What the employees say
A letter circulated by district employees during the week of April 23, distributed anonymously and shared on Facebook, framed the situation differently. The letter said the decision was made “without meaningful communication or input from the crews who serve you daily” and described the schedule as unsustainable in a high call-volume system. It warned that “more than half of the current staff may have no choice but to leave,” and that the result could be a service staffed largely by personnel from outside the community.

The employee letter also tied the dispute to the 0.5% sales tax voters approved in April 2025, arguing the schedule change is “not the future that was promised when the tax increase was passed.”

The two statements directly conflict on whether employees were consulted and whether they support the schedule. The District’s account of an April 13–15 employee vote, with 75% in favor, is the most specific factual claim available on that question and is the one tonight’s meeting is most likely to revisit.

Closed session
The agenda lists a closed session under “Section 610.021 [3][13] RSMo.” Those subsections of Missouri’s Sunshine Law authorize a public governmental body to close meetings, records, and votes related to:

§ 610.021(3): “Hiring, firing, disciplining or promoting of particular employees by a public governmental body when personal information about the employee is discussed or recorded.” The statute defines “personal information” as “information relating to the performance or merit of individual employees.”

§ 610.021(13): “Individually identifiable personnel records, performance ratings or records pertaining to employees or applicants for employment, except that this exemption shall not apply to the names, positions, salaries and lengths of service of officers and employees of public agencies once they are employed as such.”

Subsection (3) also requires that any final vote to hire, fire, promote, or discipline an employee be made public, with a record of how each member voted, within 72 hours of the close of the meeting. The affected employee is entitled to notice during that 72-hour window before the vote is released.
Missouri law requires that any vote to close a meeting cite the specific statutory subsection by number, and § 610.022 limits closed-session discussion to the subjects authorized by the cited exceptions.

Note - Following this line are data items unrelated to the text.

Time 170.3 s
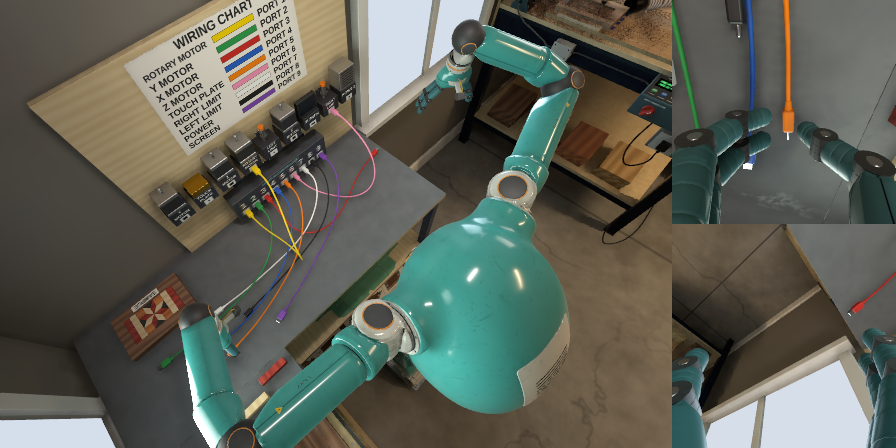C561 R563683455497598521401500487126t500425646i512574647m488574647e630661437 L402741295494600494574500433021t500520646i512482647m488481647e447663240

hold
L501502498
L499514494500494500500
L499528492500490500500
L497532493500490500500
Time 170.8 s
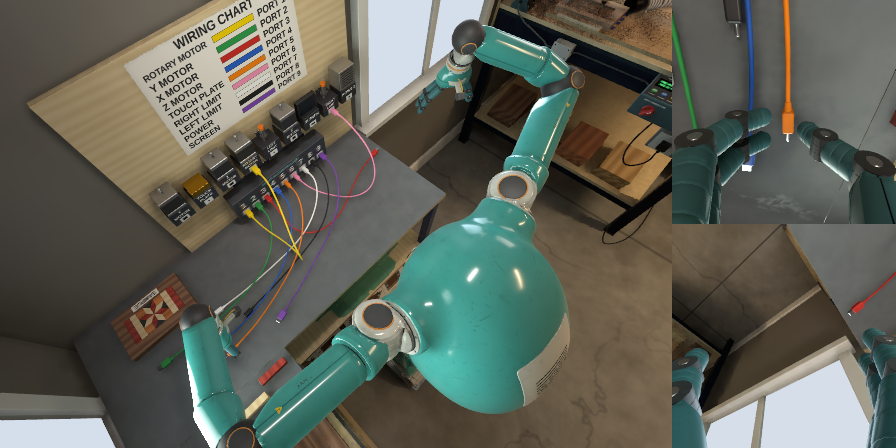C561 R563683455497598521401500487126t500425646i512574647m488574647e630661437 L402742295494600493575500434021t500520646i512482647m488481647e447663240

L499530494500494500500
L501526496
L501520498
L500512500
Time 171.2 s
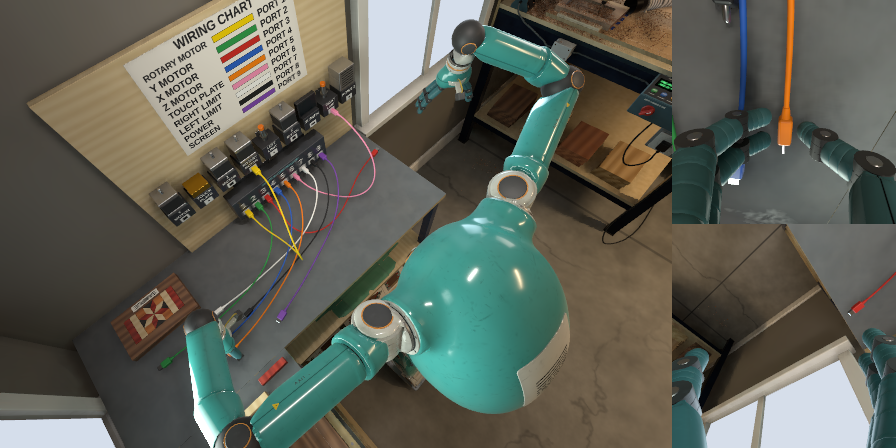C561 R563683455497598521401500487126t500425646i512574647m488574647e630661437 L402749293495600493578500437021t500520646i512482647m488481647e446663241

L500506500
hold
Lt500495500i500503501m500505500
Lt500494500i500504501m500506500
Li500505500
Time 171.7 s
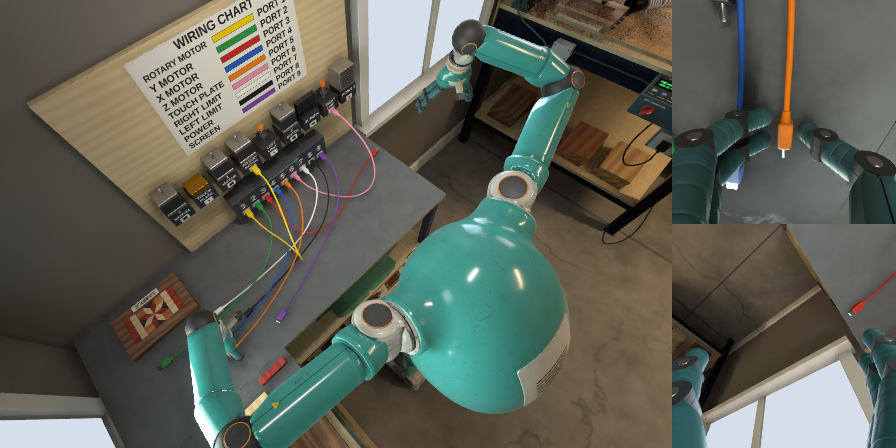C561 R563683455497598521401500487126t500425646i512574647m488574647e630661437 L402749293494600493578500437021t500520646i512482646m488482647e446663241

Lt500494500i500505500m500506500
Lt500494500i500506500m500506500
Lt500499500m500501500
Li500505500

The connection between the closed session and the new business items is also not stated on the agenda. Closed sessions under § 610.021(3) and (13) are limited to personnel matters involving particular employees, and § 610.022 requires that closed-session discussion stay within the bounds of the cited exceptions. Whether the “Schedule” item — which on its face concerns a policy decision rather than an individual personnel action — is properly a subject for closed session is a question the agenda alone does not resolve.

Background
The Board announced earlier this year that the District’s contract with Samaritan Hospital terminates at midnight June 30, 2026. Under the prior model, ambulance personnel also assisted in the hospital emergency department; the District said time studies showed roughly 40% of staff time went to ED duties on top of EMS responsibilities, prompting development of a fatigue policy.

Board leadership
The Macon County Ambulance District Board of Directors is led by President Jimmy Maloney. Board members are Nick Bloomberg, Jeff Stacy, Melanie Thurnau, and Bob Couch. Chris Boggus serves as ambulance director.

The meeting is open to the public until the board votes to enter closed session.